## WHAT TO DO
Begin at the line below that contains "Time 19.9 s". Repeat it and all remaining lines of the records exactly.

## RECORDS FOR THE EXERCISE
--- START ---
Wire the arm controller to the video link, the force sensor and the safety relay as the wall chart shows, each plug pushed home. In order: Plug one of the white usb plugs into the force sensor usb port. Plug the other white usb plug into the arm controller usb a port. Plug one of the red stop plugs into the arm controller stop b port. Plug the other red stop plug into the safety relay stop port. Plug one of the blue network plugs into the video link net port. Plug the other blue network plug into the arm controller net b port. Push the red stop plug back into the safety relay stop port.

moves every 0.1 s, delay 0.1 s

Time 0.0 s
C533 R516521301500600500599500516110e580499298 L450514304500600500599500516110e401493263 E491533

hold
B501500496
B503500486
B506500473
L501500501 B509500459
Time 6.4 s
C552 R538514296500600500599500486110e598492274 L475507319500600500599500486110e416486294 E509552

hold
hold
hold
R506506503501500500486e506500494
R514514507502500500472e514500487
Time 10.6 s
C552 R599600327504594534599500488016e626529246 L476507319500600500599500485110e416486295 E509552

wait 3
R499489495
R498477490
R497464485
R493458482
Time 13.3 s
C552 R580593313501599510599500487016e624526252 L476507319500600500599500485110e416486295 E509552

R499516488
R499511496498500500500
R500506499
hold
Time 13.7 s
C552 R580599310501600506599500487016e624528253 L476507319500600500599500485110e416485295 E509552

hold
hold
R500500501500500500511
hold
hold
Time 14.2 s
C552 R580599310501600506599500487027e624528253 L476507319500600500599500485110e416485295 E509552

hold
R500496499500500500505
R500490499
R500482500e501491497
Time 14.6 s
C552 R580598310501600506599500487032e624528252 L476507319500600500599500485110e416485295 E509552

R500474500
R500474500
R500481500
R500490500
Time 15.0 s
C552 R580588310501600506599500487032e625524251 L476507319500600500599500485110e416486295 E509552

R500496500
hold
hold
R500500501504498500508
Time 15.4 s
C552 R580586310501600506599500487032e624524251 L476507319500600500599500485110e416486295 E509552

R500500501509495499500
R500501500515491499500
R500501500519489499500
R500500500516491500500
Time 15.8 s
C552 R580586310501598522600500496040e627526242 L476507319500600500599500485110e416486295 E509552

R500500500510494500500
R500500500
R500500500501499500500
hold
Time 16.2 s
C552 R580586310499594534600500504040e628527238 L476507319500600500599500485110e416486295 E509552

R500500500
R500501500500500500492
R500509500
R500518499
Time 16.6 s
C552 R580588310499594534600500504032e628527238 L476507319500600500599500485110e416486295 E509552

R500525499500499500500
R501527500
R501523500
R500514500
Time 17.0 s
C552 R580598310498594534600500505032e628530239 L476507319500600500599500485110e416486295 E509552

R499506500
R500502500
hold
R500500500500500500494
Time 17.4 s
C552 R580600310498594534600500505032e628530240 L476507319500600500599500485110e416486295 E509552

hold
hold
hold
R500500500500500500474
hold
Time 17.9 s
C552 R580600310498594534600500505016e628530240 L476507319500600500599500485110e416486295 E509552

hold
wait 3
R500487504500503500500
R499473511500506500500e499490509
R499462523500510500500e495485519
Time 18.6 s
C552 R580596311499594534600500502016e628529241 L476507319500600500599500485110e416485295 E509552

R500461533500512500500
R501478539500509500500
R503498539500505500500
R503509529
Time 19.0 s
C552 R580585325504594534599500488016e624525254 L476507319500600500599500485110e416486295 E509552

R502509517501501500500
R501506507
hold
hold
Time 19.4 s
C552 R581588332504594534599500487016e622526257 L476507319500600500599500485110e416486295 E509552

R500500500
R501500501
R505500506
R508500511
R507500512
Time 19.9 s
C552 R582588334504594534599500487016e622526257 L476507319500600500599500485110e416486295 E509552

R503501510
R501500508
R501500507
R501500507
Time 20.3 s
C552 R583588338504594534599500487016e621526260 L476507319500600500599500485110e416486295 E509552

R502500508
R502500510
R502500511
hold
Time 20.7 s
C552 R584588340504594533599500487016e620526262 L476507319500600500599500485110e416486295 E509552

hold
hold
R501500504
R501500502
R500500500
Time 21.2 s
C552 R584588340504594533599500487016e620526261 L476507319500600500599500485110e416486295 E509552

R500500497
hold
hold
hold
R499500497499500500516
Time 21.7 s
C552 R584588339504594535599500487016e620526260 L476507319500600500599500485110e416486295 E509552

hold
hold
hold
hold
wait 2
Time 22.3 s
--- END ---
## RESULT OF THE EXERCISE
Time 19.9 s
C552 R582588334504594534599500487016e622526257 L476507319500600500599500485110e416486295 E509552

R503501510
R501500508
R501500507
R501500507
Time 20.3 s
C552 R583588338504594534599500487016e621526260 L476507319500600500599500485110e416486295 E509552

R502500508
R502500510
R502500511
hold
Time 20.7 s
C552 R584588340504594533599500487016e620526262 L476507319500600500599500485110e416486295 E509552

hold
hold
R501500504
R501500502
R500500500
Time 21.2 s
C552 R584588340504594533599500487016e620526261 L476507319500600500599500485110e416486295 E509552

R500500497
hold
hold
hold
R499500497499500500516
Time 21.7 s
C552 R584588339504594535599500487016e620526260 L476507319500600500599500485110e416486295 E509552

hold
hold
hold
hold
wait 2
Time 22.3 s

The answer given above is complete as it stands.